Winnipeg's airport boss has his eyes on the quarter-million Manitobans who choose to fly out of U.S. airports.
Barry Rempel, president and CEO of the Winnipeg Airports Authority, said an average of 250,000 people per year from southern Manitoba — the WAA's catchment area — choose to fly out of Grand Forks, Fargo, Minot or Minneapolis rather than Winnipeg's Richardson International Airport.
Rempel spoke at the WAA's annual meeting at the Winnipeg Art Gallery Wednesday.
In addition to meeting with communities such as Brandon and Carman to inform local residents about the WAA's services, Rempel said he and other heads of Canadian airport authorities are pushing for regulatory changes governing their expenses.
The cost structures of all airports are relatively similar, but U.S. airports have a significant advantage due to federal government policies on security. Transportation security charges of $25 to $35 per ticket were implemented as a result of the 2001 terror attacks. In the U.S., that's paid for by the federal government, but in Canada it's paid for by travellers.
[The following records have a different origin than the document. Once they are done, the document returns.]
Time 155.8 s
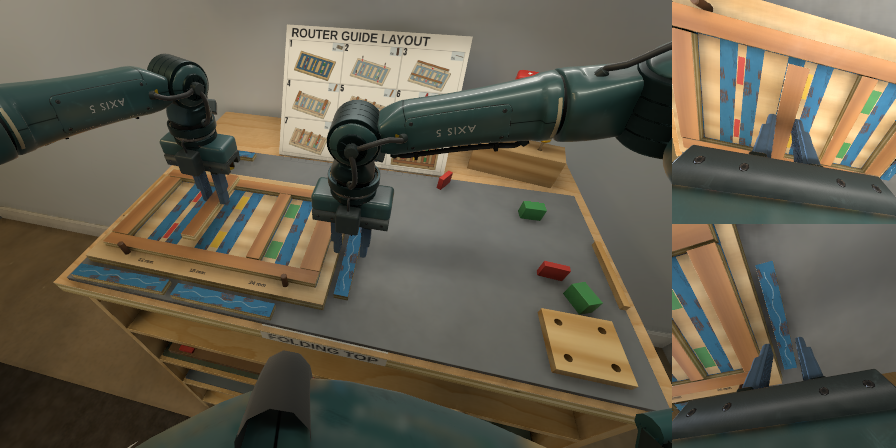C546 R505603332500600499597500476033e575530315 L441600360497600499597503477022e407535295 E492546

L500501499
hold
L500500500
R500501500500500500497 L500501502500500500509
"It's a fundamental difference. Canada is a user-pay system while the U.S. is tax-funded," he said.
"We're not bemoaning the fact people are choosing (to fly out of other airports). We have a reality that we have to deal with."
If the WAA can improve the situation at Richardson International to convince 80 per cent of them to fly out of Winnipeg, it would be a boon of more than $6 million to its bottom line. Each passenger spends $25 on the airport improvement fee (AIF) and studies show a further $7 on average is spent at various retailers.
That would likely mean the addition of five to six flights per day to destinations such as Las Vegas, Orlando and Phoenix, as well as a number of jobs, he said.
Rempel's lobbying doesn't end there. He is also on a mission to restructure the rent airports pay to the federal government. Even though the WAA has replaced the terminal building and built new runways in the past few years, it still pays $6.4 million in rent annually.
"Frankly, the rent should be zero. The government does nothing for it. If you were renting something from me, I'd be offering you a service in return. It's a tax grab that comes directly out of the pockets of travellers," he said.
The phenomenon of losing passengers to other airports is called "airport leakage" and it happens in many places in Canada, said David Duval, director of the University of Manitoba's Transport Institute.
And, in the short term, there's not a lot the Winnipeg airport can do to woo back travellers for whom price is the driver.
Echoing Rempel, Duval said Canada's federal regulatory structure, including the ground rents that go to Ottawa, make Canadian airports less competitive than U.S. ones. Because of that, it's unlikely carriers such as Allegiant will ever expand to Winnipeg, saving travellers the drive to Grand Forks.
"It's time for us to really have a careful look at our national air transport strategy," he said.
Meantime, Rempel sees a day when travellers will step off their flights at Richardson International Airport and take light rapid transit to get downtown. Rempel doesn't have a timetable for such a momentous move but it's on his radar.
"What type of personal rapid transit and when, I can't answer that," he said. "But we need to find a way to up our game from how we move people from the airport to other parts of the city, specifically downtown."
His inspiration is the nearly five-year-old Canada Line in Vancouver, which connects the city's waterfront in the north and Richmond to the south to the airport in the southwest. Its "SkyTrains" carry more than 135,000 people every day.
"The impression people have of the city (because) they're not sitting on Granville Street (is improved). It's clean, efficient, modern and environmentally friendly," he said.